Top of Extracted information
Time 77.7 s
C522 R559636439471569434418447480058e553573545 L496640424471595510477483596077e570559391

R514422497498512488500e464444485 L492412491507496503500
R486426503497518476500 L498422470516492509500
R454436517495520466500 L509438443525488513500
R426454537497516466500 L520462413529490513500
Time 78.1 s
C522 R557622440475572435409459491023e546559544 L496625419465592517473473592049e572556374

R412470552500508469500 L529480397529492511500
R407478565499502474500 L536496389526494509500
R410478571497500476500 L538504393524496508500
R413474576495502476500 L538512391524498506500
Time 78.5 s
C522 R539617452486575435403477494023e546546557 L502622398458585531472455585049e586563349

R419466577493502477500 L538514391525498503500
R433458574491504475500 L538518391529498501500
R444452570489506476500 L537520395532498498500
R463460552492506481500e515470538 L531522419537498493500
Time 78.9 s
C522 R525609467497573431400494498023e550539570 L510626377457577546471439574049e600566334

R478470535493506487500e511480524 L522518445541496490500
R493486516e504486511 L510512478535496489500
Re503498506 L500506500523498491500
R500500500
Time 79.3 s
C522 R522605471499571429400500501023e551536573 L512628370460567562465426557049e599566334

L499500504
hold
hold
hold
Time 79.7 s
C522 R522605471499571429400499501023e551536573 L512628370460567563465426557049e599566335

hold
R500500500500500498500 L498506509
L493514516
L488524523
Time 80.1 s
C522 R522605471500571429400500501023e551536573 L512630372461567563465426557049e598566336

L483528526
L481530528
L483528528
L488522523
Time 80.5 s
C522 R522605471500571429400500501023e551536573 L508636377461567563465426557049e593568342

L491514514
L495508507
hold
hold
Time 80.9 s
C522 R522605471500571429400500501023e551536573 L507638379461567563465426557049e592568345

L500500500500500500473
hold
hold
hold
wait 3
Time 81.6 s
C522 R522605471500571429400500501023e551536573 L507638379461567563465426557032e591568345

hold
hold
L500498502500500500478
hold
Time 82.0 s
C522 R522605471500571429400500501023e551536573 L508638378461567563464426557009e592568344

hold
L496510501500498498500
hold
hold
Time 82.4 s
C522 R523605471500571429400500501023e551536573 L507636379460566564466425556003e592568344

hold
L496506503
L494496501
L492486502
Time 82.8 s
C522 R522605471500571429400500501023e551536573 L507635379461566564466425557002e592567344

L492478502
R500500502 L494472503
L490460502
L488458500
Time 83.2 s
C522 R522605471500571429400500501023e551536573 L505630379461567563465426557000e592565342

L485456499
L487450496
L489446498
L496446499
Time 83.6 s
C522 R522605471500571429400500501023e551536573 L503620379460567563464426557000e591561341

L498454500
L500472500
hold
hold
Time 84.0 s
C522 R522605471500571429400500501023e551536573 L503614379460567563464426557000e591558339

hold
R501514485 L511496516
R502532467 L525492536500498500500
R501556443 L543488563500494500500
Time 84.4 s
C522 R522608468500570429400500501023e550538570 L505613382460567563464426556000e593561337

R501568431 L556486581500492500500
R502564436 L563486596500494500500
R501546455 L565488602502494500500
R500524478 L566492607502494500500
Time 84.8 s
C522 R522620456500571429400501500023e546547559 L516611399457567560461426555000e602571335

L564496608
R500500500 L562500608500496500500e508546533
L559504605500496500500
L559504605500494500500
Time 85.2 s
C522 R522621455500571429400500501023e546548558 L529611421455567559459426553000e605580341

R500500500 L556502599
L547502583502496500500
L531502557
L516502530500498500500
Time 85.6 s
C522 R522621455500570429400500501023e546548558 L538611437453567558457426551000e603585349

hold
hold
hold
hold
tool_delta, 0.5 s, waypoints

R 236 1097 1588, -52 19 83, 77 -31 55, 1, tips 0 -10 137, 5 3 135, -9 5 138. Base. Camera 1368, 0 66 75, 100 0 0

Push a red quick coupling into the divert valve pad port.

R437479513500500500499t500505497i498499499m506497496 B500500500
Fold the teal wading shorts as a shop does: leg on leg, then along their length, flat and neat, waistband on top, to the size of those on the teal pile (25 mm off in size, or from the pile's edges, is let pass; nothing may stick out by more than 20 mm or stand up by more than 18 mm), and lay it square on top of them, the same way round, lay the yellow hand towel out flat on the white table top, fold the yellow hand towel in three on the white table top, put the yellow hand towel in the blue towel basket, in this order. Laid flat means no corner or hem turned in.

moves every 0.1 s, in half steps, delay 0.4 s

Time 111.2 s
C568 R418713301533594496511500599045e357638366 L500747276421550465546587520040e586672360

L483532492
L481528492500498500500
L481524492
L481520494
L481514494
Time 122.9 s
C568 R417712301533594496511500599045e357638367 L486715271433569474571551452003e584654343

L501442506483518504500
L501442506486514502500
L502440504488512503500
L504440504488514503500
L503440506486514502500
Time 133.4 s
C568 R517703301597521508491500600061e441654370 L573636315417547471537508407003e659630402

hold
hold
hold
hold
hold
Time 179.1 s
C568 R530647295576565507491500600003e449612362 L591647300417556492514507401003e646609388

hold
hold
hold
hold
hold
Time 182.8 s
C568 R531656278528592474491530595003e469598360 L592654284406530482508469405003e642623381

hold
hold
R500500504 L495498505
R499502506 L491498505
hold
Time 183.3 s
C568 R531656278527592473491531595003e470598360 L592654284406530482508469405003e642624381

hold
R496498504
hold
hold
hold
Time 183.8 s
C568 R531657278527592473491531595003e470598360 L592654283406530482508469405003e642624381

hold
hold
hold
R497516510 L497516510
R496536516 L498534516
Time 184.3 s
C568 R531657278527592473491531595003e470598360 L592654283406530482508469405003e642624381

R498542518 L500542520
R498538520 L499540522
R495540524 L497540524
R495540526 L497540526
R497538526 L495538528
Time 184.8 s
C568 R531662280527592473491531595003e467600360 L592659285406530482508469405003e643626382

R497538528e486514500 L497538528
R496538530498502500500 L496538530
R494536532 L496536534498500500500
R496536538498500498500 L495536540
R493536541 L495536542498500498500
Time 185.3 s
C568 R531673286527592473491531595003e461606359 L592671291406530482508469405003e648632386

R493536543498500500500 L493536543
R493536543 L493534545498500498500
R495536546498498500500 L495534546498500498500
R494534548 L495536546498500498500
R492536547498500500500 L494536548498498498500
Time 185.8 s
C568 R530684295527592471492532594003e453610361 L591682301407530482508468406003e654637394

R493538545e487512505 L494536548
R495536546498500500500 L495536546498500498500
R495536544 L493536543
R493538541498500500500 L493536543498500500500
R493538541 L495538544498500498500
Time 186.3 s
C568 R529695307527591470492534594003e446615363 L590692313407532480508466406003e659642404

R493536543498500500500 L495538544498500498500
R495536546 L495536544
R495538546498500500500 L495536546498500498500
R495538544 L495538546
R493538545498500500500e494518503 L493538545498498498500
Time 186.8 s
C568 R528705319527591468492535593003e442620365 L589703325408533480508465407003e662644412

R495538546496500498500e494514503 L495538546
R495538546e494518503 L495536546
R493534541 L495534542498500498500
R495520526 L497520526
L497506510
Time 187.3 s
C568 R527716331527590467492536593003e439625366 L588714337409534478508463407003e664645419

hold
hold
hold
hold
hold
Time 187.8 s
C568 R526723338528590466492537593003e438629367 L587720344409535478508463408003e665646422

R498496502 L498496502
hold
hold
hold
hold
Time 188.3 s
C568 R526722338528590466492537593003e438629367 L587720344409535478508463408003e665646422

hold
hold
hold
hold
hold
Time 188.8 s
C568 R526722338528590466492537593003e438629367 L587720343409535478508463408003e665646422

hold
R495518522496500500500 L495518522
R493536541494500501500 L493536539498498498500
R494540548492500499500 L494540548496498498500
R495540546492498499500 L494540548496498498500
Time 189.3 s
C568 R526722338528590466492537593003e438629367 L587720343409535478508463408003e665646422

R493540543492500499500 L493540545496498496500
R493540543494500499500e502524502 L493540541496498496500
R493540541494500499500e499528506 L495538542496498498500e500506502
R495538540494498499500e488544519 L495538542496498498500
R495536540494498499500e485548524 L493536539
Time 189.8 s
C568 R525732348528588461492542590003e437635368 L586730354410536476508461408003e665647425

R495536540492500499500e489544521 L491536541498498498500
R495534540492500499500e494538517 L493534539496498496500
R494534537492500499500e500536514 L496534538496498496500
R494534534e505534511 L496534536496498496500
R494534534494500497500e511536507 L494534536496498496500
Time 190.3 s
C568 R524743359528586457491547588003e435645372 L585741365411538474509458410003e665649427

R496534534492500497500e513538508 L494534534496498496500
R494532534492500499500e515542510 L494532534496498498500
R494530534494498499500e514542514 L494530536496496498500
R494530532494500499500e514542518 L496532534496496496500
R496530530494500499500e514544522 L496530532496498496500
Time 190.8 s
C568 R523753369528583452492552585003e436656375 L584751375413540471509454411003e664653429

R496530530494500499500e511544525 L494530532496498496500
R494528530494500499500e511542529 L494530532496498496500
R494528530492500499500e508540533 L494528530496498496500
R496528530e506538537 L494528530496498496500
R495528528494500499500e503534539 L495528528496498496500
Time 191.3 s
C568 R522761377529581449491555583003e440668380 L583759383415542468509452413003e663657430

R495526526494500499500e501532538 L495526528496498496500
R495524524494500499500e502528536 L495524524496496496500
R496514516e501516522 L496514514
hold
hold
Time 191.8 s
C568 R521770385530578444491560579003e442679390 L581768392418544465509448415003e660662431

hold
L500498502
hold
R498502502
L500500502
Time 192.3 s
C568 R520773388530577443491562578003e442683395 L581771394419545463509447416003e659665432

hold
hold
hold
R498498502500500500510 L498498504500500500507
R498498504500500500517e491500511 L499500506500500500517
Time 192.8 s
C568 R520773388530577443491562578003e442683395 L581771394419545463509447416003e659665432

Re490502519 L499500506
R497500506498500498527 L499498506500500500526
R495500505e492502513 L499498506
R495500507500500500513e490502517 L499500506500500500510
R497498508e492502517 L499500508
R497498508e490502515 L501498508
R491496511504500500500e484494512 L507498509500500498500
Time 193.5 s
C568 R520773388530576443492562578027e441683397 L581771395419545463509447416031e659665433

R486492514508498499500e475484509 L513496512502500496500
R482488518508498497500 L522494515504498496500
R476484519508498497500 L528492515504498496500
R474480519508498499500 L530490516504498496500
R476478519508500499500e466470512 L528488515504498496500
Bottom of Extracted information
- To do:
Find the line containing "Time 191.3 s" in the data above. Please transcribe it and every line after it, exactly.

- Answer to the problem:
Time 191.3 s
C568 R522761377529581449491555583003e440668380 L583759383415542468509452413003e663657430

R495526526494500499500e501532538 L495526528496498496500
R495524524494500499500e502528536 L495524524496496496500
R496514516e501516522 L496514514
hold
hold
Time 191.8 s
C568 R521770385530578444491560579003e442679390 L581768392418544465509448415003e660662431

hold
L500498502
hold
R498502502
L500500502
Time 192.3 s
C568 R520773388530577443491562578003e442683395 L581771394419545463509447416003e659665432

hold
hold
hold
R498498502500500500510 L498498504500500500507
R498498504500500500517e491500511 L499500506500500500517
Time 192.8 s
C568 R520773388530577443491562578003e442683395 L581771394419545463509447416003e659665432

Re490502519 L499500506
R497500506498500498527 L499498506500500500526
R495500505e492502513 L499498506
R495500507500500500513e490502517 L499500506500500500510
R497498508e492502517 L499500508
R497498508e490502515 L501498508
R491496511504500500500e484494512 L507498509500500498500
Time 193.5 s
C568 R520773388530576443492562578027e441683397 L581771395419545463509447416031e659665433

R486492514508498499500e475484509 L513496512502500496500
R482488518508498497500 L522494515504498496500
R476484519508498497500 L528492515504498496500
R474480519508498499500 L530490516504498496500
R476478519508500499500e466470512 L528488515504498496500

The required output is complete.